I was digging around the Axiom of Choice and looking at it from the angle that without choice, $\forall _{x\in S} \exists_{y\in\cup S} y\in x$ doesn't give us a function from the $x$ to the $y$, I found it obvious again and the situation without choice now looks ridiculous. Surely if the existential quantifier has a strategy, it should also exist in the object world of set theory.

I'm pretty sure choice can prove the existence of such a strategy for any claim of the form $\forall_{x\in X} \exists_{y\in Y} P(x,y)$ (in this answer J.D. Hamkins seems to say that the bounds on $y$ can be dropped, but I don't understand why). Now I am worried that the "ridiculous" situation arises even with choice in the case of more complicated forms. My intuition is that any true formula with bounded quantifiers in prenex form should imply the existence of a function describing the winning strategy for the existential quantifier. As far as I can tell, this even makes sense as an axiom schema of set theory. Has such an axiom schema been considered? Is it implied by $AC$? Is it at all (eqi)consistent with $ZF$?

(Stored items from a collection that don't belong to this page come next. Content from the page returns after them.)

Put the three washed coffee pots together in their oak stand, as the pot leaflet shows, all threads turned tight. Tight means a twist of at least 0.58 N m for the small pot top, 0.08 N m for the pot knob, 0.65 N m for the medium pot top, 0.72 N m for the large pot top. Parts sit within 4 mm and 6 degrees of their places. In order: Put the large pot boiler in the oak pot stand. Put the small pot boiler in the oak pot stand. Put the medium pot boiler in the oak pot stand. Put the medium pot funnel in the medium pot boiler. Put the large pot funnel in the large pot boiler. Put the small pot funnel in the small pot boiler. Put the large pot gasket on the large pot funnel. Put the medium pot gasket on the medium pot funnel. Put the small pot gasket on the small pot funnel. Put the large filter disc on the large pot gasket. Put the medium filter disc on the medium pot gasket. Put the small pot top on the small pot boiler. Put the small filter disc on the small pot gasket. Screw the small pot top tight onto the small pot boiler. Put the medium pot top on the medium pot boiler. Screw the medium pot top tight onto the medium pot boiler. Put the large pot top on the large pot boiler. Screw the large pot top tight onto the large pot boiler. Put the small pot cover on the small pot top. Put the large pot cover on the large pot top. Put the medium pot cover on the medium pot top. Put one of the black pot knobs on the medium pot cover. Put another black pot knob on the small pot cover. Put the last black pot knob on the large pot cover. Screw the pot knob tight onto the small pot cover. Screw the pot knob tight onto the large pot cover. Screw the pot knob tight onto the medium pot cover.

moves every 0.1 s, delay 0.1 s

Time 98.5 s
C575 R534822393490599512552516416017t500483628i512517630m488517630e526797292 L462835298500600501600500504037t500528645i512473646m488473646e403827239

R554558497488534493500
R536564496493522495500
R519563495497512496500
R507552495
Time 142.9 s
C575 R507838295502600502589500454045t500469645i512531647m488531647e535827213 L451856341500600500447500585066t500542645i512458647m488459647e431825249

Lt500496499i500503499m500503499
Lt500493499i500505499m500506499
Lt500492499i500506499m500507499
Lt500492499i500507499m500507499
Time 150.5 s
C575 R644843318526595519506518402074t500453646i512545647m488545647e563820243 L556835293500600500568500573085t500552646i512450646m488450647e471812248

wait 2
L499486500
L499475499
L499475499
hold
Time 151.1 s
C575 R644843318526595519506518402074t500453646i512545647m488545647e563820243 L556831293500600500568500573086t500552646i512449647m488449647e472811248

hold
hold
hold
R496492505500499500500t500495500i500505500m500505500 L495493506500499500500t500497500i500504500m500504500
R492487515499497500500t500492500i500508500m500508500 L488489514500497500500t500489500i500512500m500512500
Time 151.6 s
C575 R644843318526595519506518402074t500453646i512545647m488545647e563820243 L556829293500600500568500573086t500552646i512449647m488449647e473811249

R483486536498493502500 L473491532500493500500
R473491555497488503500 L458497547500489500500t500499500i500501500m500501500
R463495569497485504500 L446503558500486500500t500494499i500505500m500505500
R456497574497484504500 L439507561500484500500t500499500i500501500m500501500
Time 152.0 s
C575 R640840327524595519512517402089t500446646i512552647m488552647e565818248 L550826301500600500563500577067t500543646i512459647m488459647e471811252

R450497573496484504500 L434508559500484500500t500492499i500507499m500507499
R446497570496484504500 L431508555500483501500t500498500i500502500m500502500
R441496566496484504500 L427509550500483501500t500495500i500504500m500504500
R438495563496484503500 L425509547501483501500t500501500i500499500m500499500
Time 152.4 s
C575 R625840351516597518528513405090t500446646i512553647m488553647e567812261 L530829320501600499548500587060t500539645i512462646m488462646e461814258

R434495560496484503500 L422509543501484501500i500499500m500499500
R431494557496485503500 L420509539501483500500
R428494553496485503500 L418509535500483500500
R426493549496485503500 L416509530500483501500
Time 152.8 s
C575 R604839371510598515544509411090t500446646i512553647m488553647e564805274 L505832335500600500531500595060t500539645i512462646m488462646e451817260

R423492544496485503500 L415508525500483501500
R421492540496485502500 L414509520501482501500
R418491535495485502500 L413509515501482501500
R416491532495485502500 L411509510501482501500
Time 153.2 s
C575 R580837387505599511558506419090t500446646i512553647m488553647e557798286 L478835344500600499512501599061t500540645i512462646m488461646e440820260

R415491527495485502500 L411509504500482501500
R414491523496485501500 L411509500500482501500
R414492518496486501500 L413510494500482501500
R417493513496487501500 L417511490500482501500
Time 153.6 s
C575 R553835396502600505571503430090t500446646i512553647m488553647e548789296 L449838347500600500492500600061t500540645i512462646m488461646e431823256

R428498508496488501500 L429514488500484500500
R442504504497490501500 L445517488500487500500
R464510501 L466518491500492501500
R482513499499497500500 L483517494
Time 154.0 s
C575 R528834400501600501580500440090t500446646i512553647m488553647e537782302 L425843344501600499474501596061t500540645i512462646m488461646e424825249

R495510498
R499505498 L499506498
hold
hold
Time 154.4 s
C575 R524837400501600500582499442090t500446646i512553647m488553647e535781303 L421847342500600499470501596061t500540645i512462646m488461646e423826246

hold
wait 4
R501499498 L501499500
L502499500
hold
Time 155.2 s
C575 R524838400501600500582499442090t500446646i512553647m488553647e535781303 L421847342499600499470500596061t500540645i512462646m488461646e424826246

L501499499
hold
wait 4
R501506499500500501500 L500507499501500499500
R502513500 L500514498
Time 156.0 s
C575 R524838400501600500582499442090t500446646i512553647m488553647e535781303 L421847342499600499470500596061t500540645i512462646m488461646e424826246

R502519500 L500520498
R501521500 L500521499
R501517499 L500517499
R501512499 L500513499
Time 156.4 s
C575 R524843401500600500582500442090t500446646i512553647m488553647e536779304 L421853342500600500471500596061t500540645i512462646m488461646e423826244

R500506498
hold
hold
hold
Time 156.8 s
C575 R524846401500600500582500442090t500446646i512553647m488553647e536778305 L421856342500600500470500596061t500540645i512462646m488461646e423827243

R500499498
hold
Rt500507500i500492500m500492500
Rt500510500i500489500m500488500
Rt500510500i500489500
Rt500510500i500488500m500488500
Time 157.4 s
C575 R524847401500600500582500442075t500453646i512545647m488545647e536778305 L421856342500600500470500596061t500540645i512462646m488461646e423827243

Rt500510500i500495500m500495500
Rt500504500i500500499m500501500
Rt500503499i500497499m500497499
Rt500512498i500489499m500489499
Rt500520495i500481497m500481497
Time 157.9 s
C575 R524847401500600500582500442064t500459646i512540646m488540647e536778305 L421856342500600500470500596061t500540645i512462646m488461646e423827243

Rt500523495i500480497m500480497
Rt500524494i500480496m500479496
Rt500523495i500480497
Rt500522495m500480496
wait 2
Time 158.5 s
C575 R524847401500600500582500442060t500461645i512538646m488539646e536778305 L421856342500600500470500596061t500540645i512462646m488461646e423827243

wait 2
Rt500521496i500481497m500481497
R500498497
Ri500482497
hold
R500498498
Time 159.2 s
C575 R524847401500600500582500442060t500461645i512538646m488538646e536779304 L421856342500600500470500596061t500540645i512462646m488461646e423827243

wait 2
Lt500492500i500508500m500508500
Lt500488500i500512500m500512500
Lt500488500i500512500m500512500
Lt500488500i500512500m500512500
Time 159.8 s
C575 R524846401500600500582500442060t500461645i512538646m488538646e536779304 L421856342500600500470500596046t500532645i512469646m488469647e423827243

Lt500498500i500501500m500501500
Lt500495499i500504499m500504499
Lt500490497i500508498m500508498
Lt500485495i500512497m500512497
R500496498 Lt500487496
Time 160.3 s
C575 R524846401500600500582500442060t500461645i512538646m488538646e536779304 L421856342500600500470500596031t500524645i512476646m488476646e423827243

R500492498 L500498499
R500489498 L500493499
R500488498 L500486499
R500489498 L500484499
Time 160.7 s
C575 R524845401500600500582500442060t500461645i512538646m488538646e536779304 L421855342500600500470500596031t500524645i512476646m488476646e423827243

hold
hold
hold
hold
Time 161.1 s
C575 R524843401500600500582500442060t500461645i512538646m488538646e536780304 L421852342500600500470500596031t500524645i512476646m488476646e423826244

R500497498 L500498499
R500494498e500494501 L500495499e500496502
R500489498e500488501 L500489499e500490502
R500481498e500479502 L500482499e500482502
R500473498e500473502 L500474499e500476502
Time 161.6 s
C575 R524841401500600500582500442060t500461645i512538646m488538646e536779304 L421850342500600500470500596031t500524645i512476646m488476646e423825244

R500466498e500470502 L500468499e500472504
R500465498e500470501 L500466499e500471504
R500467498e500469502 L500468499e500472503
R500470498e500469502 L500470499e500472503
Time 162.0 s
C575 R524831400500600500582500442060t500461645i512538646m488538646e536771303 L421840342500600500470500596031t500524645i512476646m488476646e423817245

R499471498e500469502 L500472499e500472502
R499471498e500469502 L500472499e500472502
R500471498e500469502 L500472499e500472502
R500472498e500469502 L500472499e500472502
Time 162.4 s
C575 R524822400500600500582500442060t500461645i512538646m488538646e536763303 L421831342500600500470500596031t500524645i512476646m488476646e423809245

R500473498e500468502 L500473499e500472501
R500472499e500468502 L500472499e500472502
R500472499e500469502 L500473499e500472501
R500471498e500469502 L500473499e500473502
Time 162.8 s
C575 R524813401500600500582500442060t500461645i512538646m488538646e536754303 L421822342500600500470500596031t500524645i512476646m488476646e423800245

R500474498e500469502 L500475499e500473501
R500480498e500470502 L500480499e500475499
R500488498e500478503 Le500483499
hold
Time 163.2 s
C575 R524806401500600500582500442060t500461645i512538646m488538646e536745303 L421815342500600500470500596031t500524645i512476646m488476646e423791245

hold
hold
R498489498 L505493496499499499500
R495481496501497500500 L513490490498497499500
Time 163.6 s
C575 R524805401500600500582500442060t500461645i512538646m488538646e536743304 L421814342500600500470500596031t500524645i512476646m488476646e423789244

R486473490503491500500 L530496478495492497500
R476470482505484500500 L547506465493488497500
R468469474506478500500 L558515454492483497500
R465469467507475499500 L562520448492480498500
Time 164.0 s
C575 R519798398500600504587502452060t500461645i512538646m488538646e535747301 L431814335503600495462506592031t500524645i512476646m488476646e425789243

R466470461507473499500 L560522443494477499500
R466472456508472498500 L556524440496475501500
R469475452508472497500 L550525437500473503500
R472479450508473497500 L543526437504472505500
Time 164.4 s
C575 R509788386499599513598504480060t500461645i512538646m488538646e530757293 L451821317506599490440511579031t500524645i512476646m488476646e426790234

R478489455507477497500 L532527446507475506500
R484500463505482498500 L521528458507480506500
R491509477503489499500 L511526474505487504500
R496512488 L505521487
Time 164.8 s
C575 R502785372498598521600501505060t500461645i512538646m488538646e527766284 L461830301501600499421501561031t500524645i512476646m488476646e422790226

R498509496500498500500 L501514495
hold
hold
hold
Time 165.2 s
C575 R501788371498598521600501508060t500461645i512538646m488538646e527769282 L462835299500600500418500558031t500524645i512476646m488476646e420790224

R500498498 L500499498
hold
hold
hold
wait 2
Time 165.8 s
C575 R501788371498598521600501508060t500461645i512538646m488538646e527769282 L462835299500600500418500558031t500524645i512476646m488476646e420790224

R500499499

Indeed, the construction of the strategy function generalizes to longer formulas. For completeness, for a formula $\forall_{x\in X}\exists_{y\in Y} R(x,y)$ where $R$ is a formula with two free variables, take the function $f:X\to 2^Y$ with $ f(x) =\{y \in Y : R(x,y)\}$ and compose it with a choice function for $2^Y$. This gives us $\exists_{g : X \to Y}\forall_{x\in X} R(x,g(x))$.

For a longer formula we can move the existential quantifiers to the left one by one. For example for $$\forall_{a\in A}\exists_{b\in B}\forall_{c\in C}\exists_{d\in D} S(a,b,c,d)$$ we can first take $$\forall_{a\in A}\exists_{b\in B} (\forall_{c\in C}\exists_{d\in D} S(a,b,c,d))$$ with the part in the parentheses being the $R$ from the two quantifier construction. We obtain $$\exists_{g : A \to B}\forall_{a\in A} \forall_{c\in C}\exists_{d\in D} S(a,b,c,d)$$ which can be rewritten as

$$\exists_{g : A \to B}\forall_{(a,c)\in A\times C}\exists_{d\in D} S(a,g(a),c,d)$$

then we can apply the construction again the part after the first existential quantifier.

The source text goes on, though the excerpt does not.